The problem is that this code won't interchange these 2 strings. I'm new to programming but I can tell that the problem is that swap function, but I do not know how to fix it.
I tried to add strcpy instead of "=" in swap but that didn't worked.
#include <stdio.h>
#include <stdlib.h>
void swap(char *t1, char *t2) {
char *t;
t=t1;
t1=t2;
t2=t;
}
int main() {
char *s[2] = {"Hello", "World"};
swap(s[0], s[1]);
printf("%s\n%s", s[0], s[1]);
return 0;
}
You want to use out parameters here, and since your strings are represented as pointers, you need pointers to pointers:
void swap(char **t1, char **t2) {
char *t;
t = *t1;
*t1 = *t2;
*t2 = t;
}
Call it like this:
swap(&s[0], &s[1]);
I tried to add strcpy instead of "=" in swap but that didn't worked.

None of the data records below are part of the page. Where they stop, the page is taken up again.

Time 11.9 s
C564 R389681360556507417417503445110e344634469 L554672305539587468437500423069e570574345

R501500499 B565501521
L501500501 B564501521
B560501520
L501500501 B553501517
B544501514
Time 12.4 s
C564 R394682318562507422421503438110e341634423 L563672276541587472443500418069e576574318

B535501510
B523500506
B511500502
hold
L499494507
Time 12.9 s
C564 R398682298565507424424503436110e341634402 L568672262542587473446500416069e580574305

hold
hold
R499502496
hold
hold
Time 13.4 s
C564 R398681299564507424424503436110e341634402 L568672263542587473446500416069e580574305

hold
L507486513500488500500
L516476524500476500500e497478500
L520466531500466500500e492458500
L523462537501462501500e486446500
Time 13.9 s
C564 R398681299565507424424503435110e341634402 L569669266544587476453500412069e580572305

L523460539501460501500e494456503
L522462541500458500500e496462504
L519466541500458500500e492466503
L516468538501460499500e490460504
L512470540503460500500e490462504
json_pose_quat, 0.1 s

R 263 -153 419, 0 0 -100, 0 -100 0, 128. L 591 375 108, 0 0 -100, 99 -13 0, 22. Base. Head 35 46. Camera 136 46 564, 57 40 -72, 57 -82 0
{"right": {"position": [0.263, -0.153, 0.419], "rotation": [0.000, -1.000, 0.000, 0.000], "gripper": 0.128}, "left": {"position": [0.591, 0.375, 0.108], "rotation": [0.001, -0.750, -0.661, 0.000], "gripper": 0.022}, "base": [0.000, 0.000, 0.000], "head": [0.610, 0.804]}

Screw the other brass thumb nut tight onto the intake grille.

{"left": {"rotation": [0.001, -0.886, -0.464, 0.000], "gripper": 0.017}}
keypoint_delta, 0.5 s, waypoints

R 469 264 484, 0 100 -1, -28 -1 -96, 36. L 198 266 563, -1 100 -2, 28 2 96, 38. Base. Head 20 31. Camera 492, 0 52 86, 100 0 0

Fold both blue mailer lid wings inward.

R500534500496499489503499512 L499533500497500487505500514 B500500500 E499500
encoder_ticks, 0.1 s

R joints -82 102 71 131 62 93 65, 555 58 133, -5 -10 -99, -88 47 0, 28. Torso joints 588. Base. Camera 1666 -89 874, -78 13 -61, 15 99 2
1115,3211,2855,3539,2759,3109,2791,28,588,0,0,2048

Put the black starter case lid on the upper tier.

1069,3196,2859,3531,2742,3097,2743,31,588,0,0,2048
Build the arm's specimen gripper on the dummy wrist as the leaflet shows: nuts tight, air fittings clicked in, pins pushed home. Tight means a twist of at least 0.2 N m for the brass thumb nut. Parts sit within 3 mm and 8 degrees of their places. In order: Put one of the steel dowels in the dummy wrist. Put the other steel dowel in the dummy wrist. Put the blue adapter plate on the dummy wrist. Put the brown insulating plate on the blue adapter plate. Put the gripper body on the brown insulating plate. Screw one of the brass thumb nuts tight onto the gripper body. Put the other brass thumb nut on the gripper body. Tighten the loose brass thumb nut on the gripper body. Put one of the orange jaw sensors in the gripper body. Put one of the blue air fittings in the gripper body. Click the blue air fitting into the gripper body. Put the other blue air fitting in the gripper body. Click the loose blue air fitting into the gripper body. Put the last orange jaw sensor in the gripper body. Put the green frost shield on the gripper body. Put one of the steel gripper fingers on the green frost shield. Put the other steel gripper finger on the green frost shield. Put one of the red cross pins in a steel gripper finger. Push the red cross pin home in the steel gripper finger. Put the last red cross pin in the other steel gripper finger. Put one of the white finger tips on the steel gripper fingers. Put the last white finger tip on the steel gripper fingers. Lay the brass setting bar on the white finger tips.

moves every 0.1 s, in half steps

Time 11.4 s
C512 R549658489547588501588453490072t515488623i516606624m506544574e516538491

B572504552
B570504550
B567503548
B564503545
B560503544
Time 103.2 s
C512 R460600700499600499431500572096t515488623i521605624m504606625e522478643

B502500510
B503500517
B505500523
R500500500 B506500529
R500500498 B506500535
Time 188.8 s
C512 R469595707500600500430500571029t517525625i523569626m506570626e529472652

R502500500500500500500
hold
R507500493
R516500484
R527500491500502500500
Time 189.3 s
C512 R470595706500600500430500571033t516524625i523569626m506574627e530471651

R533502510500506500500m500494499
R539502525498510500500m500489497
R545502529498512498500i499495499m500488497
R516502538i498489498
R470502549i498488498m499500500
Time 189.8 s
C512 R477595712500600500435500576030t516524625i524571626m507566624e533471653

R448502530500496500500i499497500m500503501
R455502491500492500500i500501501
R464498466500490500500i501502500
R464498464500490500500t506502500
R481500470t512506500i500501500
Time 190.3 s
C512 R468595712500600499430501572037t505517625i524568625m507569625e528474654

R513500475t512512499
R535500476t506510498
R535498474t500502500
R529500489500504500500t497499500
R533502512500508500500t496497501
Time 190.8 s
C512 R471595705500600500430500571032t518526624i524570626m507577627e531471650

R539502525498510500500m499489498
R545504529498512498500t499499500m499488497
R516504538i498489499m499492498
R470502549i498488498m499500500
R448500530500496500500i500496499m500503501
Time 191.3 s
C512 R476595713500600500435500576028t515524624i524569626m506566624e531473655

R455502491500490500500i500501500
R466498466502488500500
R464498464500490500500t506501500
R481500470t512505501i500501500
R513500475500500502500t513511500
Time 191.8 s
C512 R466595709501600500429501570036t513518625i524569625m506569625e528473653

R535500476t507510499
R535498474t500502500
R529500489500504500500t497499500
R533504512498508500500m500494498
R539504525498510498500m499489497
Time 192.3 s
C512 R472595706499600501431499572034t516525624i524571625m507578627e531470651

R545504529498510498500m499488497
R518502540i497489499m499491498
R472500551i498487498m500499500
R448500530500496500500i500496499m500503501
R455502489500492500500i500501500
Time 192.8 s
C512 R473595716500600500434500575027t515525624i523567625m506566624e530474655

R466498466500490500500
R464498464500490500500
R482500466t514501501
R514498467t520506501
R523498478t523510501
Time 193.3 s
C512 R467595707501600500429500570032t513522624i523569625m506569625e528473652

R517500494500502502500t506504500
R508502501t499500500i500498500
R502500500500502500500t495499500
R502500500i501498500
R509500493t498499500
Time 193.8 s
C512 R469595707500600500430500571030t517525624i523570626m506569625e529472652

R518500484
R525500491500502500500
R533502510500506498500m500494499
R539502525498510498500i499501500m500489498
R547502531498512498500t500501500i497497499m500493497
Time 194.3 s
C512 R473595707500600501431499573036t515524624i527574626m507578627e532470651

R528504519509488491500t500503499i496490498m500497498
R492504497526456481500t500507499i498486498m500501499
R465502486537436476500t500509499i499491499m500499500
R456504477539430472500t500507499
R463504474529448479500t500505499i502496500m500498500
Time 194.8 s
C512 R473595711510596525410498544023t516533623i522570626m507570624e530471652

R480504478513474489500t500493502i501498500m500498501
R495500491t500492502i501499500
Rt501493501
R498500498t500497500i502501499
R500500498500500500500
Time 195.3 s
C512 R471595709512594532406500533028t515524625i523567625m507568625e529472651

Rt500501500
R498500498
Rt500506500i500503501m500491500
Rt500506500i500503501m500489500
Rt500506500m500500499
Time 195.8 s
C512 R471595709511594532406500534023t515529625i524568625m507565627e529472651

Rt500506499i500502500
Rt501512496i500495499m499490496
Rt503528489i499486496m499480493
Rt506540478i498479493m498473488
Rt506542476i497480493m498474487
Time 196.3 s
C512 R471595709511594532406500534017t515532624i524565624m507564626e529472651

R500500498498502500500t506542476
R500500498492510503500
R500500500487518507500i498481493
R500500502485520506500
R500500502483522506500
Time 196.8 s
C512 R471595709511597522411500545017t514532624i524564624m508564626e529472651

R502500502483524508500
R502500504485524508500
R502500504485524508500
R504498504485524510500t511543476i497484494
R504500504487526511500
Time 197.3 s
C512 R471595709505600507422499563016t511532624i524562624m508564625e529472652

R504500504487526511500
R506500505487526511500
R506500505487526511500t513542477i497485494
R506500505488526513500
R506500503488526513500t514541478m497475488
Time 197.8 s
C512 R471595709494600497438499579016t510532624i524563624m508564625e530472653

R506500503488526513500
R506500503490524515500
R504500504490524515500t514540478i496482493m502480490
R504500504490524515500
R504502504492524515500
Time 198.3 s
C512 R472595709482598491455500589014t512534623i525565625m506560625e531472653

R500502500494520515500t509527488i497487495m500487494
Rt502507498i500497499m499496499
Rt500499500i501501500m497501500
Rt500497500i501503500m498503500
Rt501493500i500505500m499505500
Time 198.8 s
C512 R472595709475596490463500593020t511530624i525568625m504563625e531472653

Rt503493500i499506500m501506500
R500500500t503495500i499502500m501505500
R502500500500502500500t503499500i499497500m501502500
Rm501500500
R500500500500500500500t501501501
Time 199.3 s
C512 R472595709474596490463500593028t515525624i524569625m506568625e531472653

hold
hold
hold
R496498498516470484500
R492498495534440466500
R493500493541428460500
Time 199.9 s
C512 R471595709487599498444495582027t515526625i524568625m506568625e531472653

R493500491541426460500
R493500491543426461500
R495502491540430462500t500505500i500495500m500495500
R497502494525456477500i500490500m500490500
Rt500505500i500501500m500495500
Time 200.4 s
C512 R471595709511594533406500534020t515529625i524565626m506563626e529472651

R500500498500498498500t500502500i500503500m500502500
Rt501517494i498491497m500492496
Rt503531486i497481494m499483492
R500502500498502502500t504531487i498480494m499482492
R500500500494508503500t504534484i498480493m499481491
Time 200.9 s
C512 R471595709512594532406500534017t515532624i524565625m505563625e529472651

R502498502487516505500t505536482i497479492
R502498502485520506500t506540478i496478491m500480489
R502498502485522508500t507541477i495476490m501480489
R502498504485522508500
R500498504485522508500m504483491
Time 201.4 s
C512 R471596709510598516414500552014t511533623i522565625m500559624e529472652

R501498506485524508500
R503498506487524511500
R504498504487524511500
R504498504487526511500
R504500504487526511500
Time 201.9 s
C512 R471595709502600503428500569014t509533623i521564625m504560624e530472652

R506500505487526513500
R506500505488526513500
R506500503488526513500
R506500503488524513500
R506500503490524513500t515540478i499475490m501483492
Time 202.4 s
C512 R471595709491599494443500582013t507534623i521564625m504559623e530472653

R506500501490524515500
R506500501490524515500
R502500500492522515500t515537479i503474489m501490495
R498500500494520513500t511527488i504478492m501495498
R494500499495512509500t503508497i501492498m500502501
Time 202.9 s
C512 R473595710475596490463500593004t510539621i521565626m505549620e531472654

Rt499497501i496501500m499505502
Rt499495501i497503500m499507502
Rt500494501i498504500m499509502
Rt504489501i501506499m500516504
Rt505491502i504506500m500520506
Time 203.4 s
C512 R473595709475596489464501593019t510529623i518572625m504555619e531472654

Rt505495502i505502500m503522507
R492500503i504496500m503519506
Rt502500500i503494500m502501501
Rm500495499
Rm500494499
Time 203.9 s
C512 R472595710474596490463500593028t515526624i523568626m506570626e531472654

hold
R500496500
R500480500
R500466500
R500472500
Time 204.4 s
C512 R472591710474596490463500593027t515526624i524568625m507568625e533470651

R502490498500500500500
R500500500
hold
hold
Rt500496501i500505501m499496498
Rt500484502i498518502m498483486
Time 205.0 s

The reason why that doesn't work is because the strings are actually stored in the program's binary and therefore can't be modified, and with strcpy you would write over them. If you copy them to the stack or the heap instead then you can do the swap with strcpy. Of course that's going to be less efficient than just swapping the pointers, but this is how it would look like:
void swap(char *t1, char *t2) {
char buf[16]; // needs to be big enough to fit the string
strcpy(buf, t1);
strcpy(t1, t2);
strcpy(t2, buf);
}
Also you would need to change the definition of s to something akin to
char s[2][16] = { "Hello", "World" }; // strings are copied to the stack now
Check the types carefully.
What you have got as array members are pointers (to the starting element of string literals). You need to swap the members in a way so that they point to the other string literal. So, you need to change those pointers themselves.
So, you need to pass pointer to those pointers and then make the change from the called function.
Do something like
swap(&(s[0]), &(s[1]));
and then, in the called function:
void ptrSwap(char **t1, char **t2) {
char *temp;
temp=*t1;
*t1=*t2;
*t2=temp;
}
Bonus points: Name your functions (and variables, too, wherever applicable) meaningfully.
You need to passing the pointer of pointer, i.e. address of the position in array where the strings are present, so that you can swap and place correct addresses there.
Try the below code:
#include <stdio.h>
#include <stdlib.h>
void swap(char **t1, char **t2) {
char *t;
t=*t1;
*t1=*t2;
*t2=t;
}
int main() {
char *s[2] = {"Hello", "World"};
swap(&s[0], &s[1]);
printf("%s\n%s", s[0], s[1]);
return 0;
}
Output:
World
Hello